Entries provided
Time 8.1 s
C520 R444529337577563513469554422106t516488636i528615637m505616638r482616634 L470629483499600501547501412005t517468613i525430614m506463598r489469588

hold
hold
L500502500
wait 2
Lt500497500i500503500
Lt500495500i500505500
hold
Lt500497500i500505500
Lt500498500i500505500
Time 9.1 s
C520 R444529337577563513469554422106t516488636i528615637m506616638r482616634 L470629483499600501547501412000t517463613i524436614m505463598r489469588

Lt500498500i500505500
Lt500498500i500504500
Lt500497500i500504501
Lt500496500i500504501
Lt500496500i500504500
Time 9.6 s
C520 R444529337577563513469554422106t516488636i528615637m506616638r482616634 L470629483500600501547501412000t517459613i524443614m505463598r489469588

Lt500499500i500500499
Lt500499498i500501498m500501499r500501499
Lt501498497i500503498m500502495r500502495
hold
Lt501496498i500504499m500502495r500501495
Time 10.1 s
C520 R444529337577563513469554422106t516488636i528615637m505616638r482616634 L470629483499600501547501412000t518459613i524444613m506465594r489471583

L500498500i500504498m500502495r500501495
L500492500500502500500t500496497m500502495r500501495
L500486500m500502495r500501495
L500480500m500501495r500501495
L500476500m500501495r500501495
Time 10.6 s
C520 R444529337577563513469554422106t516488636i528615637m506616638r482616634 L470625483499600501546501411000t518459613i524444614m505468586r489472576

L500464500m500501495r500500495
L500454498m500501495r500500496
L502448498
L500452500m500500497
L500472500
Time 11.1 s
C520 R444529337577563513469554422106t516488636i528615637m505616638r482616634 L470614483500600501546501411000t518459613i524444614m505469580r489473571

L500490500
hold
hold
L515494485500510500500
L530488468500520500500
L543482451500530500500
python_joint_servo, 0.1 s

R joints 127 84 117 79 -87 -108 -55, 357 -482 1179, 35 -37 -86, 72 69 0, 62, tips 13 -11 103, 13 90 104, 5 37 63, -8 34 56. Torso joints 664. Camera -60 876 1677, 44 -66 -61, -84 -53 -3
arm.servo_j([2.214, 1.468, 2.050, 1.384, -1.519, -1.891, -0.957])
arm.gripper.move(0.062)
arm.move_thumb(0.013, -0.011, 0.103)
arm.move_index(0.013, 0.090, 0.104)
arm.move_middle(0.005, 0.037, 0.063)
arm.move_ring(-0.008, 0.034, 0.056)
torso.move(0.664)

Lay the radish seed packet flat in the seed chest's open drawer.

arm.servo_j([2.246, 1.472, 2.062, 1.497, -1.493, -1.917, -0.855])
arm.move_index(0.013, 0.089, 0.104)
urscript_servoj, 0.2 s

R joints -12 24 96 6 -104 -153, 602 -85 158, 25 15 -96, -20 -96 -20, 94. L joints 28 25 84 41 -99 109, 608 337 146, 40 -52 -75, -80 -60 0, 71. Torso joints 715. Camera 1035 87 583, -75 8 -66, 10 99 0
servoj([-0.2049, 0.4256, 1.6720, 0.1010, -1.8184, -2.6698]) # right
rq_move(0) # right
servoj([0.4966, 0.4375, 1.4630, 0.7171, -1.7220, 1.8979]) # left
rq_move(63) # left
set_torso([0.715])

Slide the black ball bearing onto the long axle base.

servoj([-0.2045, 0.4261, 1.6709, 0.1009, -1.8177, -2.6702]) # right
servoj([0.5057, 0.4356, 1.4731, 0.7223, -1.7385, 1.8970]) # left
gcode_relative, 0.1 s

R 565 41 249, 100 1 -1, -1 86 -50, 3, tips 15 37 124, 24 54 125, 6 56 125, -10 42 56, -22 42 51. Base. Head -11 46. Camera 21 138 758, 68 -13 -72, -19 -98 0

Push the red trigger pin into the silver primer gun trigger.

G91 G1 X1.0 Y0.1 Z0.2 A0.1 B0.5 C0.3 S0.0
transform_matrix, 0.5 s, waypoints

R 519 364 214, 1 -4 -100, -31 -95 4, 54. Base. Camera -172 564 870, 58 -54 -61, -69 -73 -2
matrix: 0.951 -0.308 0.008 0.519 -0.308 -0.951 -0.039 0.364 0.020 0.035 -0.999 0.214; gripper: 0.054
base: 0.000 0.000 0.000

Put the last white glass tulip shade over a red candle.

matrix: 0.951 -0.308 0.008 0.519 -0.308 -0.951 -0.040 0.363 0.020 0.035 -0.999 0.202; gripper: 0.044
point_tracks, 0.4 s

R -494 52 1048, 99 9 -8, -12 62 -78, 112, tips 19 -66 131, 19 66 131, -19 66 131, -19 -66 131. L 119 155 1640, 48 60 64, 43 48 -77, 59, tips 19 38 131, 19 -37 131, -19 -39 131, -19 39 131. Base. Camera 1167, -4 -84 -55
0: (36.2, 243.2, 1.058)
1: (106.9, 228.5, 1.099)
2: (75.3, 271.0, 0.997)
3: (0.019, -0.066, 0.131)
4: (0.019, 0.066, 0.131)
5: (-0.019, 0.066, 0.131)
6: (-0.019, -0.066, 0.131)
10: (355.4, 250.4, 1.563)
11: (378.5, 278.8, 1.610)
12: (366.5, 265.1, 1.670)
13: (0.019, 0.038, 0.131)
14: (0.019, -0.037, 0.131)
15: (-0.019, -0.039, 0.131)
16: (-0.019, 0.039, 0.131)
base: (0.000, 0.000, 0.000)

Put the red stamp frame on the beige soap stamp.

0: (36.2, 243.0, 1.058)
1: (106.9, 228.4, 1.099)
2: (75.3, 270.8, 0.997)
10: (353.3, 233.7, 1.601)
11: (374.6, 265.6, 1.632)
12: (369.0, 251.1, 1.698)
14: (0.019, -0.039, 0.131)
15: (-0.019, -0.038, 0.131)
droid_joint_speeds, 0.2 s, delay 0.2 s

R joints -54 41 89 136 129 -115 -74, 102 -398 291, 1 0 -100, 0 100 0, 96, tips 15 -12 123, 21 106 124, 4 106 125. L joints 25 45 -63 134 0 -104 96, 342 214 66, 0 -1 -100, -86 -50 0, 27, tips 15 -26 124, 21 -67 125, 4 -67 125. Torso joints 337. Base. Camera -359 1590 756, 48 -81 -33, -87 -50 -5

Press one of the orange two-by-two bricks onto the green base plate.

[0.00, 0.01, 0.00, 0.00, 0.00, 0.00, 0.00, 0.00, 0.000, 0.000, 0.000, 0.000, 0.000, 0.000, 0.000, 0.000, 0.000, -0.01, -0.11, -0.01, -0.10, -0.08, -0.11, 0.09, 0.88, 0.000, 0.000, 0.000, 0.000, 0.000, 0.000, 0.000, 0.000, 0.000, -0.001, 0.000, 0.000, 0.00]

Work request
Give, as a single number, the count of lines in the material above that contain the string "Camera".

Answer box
6